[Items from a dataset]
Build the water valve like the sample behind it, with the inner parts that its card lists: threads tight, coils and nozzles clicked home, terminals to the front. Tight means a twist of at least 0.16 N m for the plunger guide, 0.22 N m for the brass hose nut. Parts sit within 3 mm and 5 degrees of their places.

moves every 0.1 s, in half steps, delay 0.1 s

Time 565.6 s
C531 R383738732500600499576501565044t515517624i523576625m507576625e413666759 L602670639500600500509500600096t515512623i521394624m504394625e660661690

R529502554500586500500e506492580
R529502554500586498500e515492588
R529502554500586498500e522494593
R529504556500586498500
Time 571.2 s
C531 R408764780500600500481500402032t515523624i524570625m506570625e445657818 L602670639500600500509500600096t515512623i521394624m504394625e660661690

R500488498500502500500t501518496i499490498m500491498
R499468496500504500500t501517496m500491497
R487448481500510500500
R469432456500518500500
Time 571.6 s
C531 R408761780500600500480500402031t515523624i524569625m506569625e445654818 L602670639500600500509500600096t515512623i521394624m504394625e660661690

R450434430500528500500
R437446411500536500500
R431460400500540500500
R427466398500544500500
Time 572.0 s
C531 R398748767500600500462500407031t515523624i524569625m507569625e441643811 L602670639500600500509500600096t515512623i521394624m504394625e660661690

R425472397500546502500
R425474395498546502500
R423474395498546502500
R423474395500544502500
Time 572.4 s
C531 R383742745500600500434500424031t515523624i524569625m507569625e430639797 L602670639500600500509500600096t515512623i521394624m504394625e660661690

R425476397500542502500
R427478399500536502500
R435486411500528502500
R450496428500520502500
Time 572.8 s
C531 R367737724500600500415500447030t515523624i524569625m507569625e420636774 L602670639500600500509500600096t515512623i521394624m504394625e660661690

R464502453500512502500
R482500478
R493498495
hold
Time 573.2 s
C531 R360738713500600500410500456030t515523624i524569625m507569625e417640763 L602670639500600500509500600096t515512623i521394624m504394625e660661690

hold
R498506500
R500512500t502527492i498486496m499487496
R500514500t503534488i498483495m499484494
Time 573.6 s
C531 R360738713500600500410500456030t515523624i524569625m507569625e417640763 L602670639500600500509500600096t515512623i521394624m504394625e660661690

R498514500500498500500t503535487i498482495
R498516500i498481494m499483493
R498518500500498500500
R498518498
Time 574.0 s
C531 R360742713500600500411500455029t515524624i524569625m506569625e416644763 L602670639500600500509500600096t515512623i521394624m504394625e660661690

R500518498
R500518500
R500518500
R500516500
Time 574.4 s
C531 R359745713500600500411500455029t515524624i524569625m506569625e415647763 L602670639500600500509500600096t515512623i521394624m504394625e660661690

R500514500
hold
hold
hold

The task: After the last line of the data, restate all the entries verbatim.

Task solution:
Build the water valve like the sample behind it, with the inner parts that its card lists: threads tight, coils and nozzles clicked home, terminals to the front. Tight means a twist of at least 0.16 N m for the plunger guide, 0.22 N m for the brass hose nut. Parts sit within 3 mm and 5 degrees of their places.

moves every 0.1 s, in half steps, delay 0.1 s

Time 565.6 s
C531 R383738732500600499576501565044t515517624i523576625m507576625e413666759 L602670639500600500509500600096t515512623i521394624m504394625e660661690

R529502554500586500500e506492580
R529502554500586498500e515492588
R529502554500586498500e522494593
R529504556500586498500
Time 571.2 s
C531 R408764780500600500481500402032t515523624i524570625m506570625e445657818 L602670639500600500509500600096t515512623i521394624m504394625e660661690

R500488498500502500500t501518496i499490498m500491498
R499468496500504500500t501517496m500491497
R487448481500510500500
R469432456500518500500
Time 571.6 s
C531 R408761780500600500480500402031t515523624i524569625m506569625e445654818 L602670639500600500509500600096t515512623i521394624m504394625e660661690

R450434430500528500500
R437446411500536500500
R431460400500540500500
R427466398500544500500
Time 572.0 s
C531 R398748767500600500462500407031t515523624i524569625m507569625e441643811 L602670639500600500509500600096t515512623i521394624m504394625e660661690

R425472397500546502500
R425474395498546502500
R423474395498546502500
R423474395500544502500
Time 572.4 s
C531 R383742745500600500434500424031t515523624i524569625m507569625e430639797 L602670639500600500509500600096t515512623i521394624m504394625e660661690

R425476397500542502500
R427478399500536502500
R435486411500528502500
R450496428500520502500
Time 572.8 s
C531 R367737724500600500415500447030t515523624i524569625m507569625e420636774 L602670639500600500509500600096t515512623i521394624m504394625e660661690

R464502453500512502500
R482500478
R493498495
hold
Time 573.2 s
C531 R360738713500600500410500456030t515523624i524569625m507569625e417640763 L602670639500600500509500600096t515512623i521394624m504394625e660661690

hold
R498506500
R500512500t502527492i498486496m499487496
R500514500t503534488i498483495m499484494
Time 573.6 s
C531 R360738713500600500410500456030t515523624i524569625m507569625e417640763 L602670639500600500509500600096t515512623i521394624m504394625e660661690

R498514500500498500500t503535487i498482495
R498516500i498481494m499483493
R498518500500498500500
R498518498
Time 574.0 s
C531 R360742713500600500411500455029t515524624i524569625m506569625e416644763 L602670639500600500509500600096t515512623i521394624m504394625e660661690

R500518498
R500518500
R500518500
R500516500
Time 574.4 s
C531 R359745713500600500411500455029t515524624i524569625m506569625e415647763 L602670639500600500509500600096t515512623i521394624m504394625e660661690

R500514500
hold
hold
hold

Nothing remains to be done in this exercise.